Exit and restart Visual Studio Code. This activates the installed extensions.

Build Mynewt Bootloader and Application

We’ll now build the Mynewt Bootloader and Application that will be flashed to the Blue Pill ROM…

1️⃣ Click
Terminal → Run Task →
[1] Build bluepill_boot

► Watch the video

This builds the Mynewt Bootloader, which is run first whenever the Blue Pill is restarted.

When the Bootloader Build has completed successfully, we should see Done!

Note: If we’re building for the first time, it may fail with a missing file error. Click the build command again to complete the build.

2️⃣ Click
Terminal → Run Task →
[2] Build bluepill_my_sensor

► Watch the video

This builds the Mynewt Sensor Application, which is loaded by the Bootloader whenever the Blue Pill is restarted.

When the Application Build has completed successfully, we should see Done!

Note: If we’re building for the first time, it may fail with a missing file error. Click the build command again to complete the build.

Create Application Image

Remember that Mynewt requires two programs to be flashed into the Blue Pill ROM: the Bootloader and our Application. How does the Bootloader discover which Application has been flashed into the ROM? That’s done through the Image Header.

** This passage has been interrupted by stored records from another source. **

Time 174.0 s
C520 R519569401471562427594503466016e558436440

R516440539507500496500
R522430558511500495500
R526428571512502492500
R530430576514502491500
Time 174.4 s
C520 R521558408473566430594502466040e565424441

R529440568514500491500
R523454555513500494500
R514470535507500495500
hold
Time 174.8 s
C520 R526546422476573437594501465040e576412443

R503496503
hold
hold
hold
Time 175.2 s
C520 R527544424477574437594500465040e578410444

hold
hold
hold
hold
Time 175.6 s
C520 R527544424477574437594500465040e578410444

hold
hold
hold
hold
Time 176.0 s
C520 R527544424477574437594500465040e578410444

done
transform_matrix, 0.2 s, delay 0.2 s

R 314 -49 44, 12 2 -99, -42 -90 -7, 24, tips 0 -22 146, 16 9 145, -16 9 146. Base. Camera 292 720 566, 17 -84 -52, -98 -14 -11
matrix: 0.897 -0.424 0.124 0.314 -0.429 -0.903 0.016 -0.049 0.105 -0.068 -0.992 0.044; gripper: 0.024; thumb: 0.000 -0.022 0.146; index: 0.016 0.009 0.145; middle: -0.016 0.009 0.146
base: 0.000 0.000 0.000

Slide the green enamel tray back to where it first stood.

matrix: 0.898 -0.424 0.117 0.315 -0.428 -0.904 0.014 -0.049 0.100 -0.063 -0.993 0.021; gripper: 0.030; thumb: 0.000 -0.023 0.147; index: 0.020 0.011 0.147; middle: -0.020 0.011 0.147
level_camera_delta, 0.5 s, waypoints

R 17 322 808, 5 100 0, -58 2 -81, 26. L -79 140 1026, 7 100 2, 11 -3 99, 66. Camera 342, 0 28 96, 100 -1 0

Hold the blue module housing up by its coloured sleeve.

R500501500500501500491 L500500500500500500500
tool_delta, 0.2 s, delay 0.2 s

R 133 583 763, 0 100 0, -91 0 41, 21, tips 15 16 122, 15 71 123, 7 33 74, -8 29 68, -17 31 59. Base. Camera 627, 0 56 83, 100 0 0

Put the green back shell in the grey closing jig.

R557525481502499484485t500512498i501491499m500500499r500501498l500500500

The Image Header is located at the start of the Application and describes the Application (size, security options, …) to the Bootloader. The Image Header is initially blank when we built it above with Build bluepill_my_sensor. To populate the Image Header, we need to run…

Terminal → Run Task →
[3] Image bluepill_my_sensor

► Watch the video

This creates an Application ROM image file my_sensor_app.img that we’ll flash to the Blue Pill in the next step.

Flash Bootloader and Application to Blue Pill

1️⃣ Connect the Blue Pill and ST Link to the USB port of your computer.

2️⃣ Set both yellow jumpers on the Blue Pill (BOOT0 andBOOT1 near the Micro USB Port) to the “0” positions (closer to the Micro USB Port).

3️⃣ The Bootloader is the first program that Blue Pill runs when powered up, so it needs to be flashed first. To flash the Bootloader into the Blue Pill ROM, click…

Terminal → Run Task →
[4] Load bluepill_boot

► Watch the video

4️⃣ Next we flash the Application into the Blue Pill ROM, using the Application image we have created in the previous step…

Terminal → Run Task →
[5] Load bluepill_my_sensor

► Watch the video

Debug Mynewt on Blue Pill

We’re all set to execute and debug our Application!

Click Debug → Start Debugging

This starts the debugger to let us inspect our Application as it runs on Blue Pill.

The debugger pauses at the line with LoopCopyDataInit

Click Continue or press F5

The debugger pauses next at the main() function in apps/my_sensor_app/src/main.c, so that we may step through the execution…

What will this Application do?

1️⃣ sysinit(): The Application initialises the BME280 driver, which is part of the Mynewt OS. Mynewt has built-in drivers for many sensors, and we may create our own drivers too.

start_network_task() will only be used in the next tutorial, so let’s skip to start_sensor_listener() in apps/my_sensor_app/src/listen_sensor.c...

2️⃣ sensor_set_poll_rate_ms(): We’ll instruct the Mynewt OS to poll the BME280 sensor every 10 seconds. Mynewt is a realtime OS so we can trust it to poll multiple sensors concurrently without risk of data corruption. Which is highly critical for IoT devices!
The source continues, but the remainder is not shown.